My spidey senses told me it was Harmony.
The pantry puncher.
That single event made the rest of my time in high school a shit show. Not just because everyone made fun of me. They did. But becauseshewent from being rather forgettable, to being an absolute menace. She stuffed my locker with ping pong balls one time. I was also pretty sure she took the spark plugs out of my truck, ruining my prom night.
She was diabolical. And very…very interesting. There was something about her animosity that made the air crackle around her.
She never told me what I’d done to deserve the punch and all her anger, but it must have been bad, because after that night Harmony Calloway made it clear:
I was the enemy.
And it wasn’t just the bullshit feud. Or the blanket way all the Calloways and McGraws hated each other. It was personal.
She hated me for me.
Which, in our fucked up family dynamics, was kind of special. It killed me that I didn’t know why she’d punched me. Why we were even in that pantry. I’d had a lot to drink, trying to erase a giant fight I’d had with my father earlier in the night. I’d done everything I could think of to get her to tell me what happened, but her lips were sealed.

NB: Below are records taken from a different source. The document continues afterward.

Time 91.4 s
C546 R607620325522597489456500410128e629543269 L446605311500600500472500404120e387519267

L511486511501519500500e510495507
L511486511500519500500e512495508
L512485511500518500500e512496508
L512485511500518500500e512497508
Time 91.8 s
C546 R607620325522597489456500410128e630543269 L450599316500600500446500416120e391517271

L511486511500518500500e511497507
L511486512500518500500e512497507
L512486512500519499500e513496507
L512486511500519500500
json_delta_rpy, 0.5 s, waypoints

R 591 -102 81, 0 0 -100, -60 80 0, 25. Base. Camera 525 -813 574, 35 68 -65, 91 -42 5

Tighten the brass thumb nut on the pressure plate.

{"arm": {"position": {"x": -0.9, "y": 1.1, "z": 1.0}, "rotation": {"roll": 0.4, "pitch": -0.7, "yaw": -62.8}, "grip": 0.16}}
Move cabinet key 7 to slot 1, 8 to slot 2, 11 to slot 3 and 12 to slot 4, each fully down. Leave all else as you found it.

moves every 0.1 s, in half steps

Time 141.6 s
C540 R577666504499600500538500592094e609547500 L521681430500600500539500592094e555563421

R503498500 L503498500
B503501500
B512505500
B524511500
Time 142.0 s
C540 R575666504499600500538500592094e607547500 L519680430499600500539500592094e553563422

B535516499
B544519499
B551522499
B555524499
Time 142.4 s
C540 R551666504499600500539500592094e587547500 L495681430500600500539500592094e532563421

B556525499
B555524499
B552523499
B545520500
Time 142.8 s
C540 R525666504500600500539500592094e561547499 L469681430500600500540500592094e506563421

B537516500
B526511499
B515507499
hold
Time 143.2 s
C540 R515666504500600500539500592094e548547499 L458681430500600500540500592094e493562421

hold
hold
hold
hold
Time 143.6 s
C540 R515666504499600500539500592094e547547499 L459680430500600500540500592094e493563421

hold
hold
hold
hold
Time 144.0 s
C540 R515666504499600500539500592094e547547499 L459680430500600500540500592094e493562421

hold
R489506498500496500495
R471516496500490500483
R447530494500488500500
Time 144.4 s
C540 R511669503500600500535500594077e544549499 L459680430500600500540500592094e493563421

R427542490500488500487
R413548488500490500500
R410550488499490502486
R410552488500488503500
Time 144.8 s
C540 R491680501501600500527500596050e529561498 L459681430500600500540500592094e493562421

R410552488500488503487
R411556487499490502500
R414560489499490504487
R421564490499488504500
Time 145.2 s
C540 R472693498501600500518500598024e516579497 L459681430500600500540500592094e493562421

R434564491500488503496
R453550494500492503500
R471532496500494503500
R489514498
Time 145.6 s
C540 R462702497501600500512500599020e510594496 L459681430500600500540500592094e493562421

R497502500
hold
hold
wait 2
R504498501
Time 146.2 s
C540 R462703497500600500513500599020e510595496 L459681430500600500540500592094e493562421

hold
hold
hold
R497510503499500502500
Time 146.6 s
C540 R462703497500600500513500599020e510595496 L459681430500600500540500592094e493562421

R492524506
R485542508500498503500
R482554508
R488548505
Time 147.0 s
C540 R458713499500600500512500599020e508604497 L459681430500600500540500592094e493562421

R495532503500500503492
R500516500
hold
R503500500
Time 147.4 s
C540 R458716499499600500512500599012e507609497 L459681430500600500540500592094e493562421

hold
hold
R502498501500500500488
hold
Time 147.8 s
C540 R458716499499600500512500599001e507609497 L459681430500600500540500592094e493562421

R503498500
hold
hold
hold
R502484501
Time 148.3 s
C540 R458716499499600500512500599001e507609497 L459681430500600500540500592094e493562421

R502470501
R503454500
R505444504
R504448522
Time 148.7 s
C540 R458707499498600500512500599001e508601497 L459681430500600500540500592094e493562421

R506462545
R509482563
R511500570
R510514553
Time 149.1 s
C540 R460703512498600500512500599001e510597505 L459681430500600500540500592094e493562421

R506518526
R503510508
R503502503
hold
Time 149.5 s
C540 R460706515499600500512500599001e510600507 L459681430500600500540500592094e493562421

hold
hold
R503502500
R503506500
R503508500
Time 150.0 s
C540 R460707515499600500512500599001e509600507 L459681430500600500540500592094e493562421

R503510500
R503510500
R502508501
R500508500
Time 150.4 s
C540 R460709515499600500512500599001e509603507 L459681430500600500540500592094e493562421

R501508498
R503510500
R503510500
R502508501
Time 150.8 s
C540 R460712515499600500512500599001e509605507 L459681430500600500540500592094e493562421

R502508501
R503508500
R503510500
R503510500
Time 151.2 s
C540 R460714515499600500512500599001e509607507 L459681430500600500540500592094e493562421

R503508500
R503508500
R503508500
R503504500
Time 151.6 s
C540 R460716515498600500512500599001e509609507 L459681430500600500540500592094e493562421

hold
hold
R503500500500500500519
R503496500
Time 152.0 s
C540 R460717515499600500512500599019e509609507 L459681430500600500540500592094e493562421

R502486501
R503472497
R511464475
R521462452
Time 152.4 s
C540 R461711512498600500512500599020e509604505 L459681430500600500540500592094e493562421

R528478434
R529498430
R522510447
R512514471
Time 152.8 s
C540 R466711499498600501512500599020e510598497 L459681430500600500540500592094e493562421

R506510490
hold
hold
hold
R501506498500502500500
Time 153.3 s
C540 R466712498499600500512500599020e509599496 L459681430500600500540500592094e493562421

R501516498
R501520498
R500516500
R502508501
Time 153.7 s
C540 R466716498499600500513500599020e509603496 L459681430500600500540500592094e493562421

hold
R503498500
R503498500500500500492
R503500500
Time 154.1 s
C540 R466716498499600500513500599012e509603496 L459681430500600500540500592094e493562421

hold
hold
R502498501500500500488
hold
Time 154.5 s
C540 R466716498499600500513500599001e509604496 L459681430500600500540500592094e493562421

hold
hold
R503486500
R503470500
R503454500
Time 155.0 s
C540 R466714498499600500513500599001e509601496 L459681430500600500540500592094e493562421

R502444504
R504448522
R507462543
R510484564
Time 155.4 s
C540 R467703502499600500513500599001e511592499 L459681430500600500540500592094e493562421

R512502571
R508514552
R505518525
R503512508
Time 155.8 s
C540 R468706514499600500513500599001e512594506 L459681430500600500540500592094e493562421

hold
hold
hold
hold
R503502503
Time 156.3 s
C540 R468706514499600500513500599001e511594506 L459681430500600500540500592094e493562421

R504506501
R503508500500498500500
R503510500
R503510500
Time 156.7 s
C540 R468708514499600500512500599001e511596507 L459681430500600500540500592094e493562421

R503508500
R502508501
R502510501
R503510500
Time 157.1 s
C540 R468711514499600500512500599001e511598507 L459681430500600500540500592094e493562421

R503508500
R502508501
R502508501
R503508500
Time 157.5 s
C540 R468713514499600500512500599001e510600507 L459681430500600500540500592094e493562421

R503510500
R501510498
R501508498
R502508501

Maybe she’d been the asshole and just punched me. Just pulled my drunk self into that pantry and let me have it. It seemed unlikely, but stranger things had happened between the Calloways and McGraws.
I put the rental car in park and pulled my hat on my head before opening the door. The bitter wind blew right through my not-thick-enough jacket and found all the sensitive places on my body. My nipples and armpits. The back of my neck. The tops of my thighs.